NOVA PRESCRIÇÃO EM MATÉRIA TRABALHISTA

Amigos, embora editada a súmula vinculante no ano de 2014 em matéria prescricional trabalhista relativa a anotação em CTPS e exigência de recolhimentos fundiários, penso que muitos colegas desconhecem essa decisão que é do STF em nova interpretação da CLT sobre o assunto, por isso mesmo, tanto para estudantes de Direito quanto advogados, entendo ser importante conhecer dessa matéria, que trago abaixo:

"O Plenário do Supremo Tribunal Federal (STF) declarou a inconstitucionalidade das normas que previam prazo prescricional de 30 anos para ações relativas a valores não depositados no Fundo de Garantia do Tempo de Serviço (FGTS). O entendimento é o de que o FGTS está expressamente definido na Constituição da República (artigo 7º, inciso III) como direito dos trabalhadores urbanos e rurais e, portanto, deve se sujeitar à prescrição trabalhista, de cinco anos.
A decisão foi tomada na sessão plenária do STF de quinta-feira (13), no julgamento do recurso extraordinário com agravo (ARE) 709212, com repercussão geral reconhecida. Até então, o STF adotava a prescrição trintenária. O novo entendimento se aplicará a todas as ações que tratam da mesma matéria.
O processo foi levado ao STF pelo Banco do Brasil, condenado pela Justiça do Trabalho da 10ª Região (DF) a recolher o FGTS de uma bancária no período em que ela trabalhou no exterior. O caso chegou ao Tribunal Superior do Trabalho, mas a Oitava Turma não conheceu do recurso do banco por entender que a condenação estava de acordo com a Súmula 362 do TST, que estabelece a prescrição de 30 anos para o direito de reclamar o não recolhimento da contribuição para o fundo, observado o prazo de dois anos após o término do contrato de trabalho.

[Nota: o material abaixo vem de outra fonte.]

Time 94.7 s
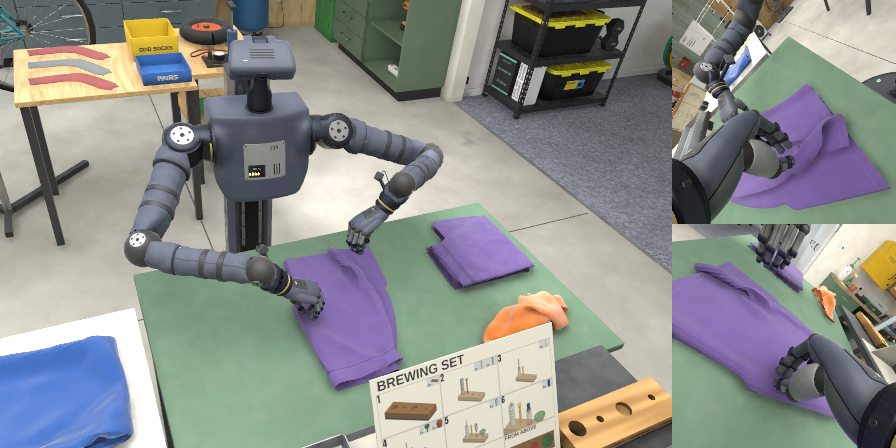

No recurso ao STF, o BB defendeu a não aplicação da prescrição trintenária para a cobrança do FGTS, com o fundamento de que o direito deriva do vínculo de emprego e, portanto, deveria estar sujeito ao prazo prescricional de cinco anos previsto no artigo 7º, inciso XXIX, da Constituição.
O relator do ARE 70912, ministro Gilmar Mendes, assinalou que o artigo 7º, inciso III, da Constituição prevê expressamente o FGTS como um direito dos trabalhadores urbanos e rurais, e que o inciso XXIX fixa a prescrição quinquenal para os créditos resultantes das relações de trabalho. Assim, se a Constituição regula a matéria, a lei ordinária não poderia tratar o tema de outra forma.  
De acordo com o ministro, o prazo prescricional de 30 anos do artigo 23 da Lei 8.036/1990 e do artigo 55 do Decreto 99.684/1990, que regulamentam o FGTS está "em descompasso com a literalidade do texto constitucional e atenta contra a necessidade de certeza e estabilidade nas relações jurídicas".
Os ministros Rosa Weber e Teori Zavascki votaram pela validade da prescrição trintenária, e ficaram vencidos.
Modulação
Para os casos cujo termo inicial da prescrição – ou seja, a ausência de depósito no FGTS – ocorra após a data do julgamento, aplica-se, desde logo, o prazo de cinco anos. Para aqueles em que o prazo prescricional já esteja em curso, aplica-se o que ocorrer primeiro: 30 anos, contados do termo inicial, ou cinco anos, a partir do julgamento."
(Carmem Feijó, com informações do STF. Foto: Nelson Jr./STF)
Esta matéria tem caráter informativo, sem cunho oficial.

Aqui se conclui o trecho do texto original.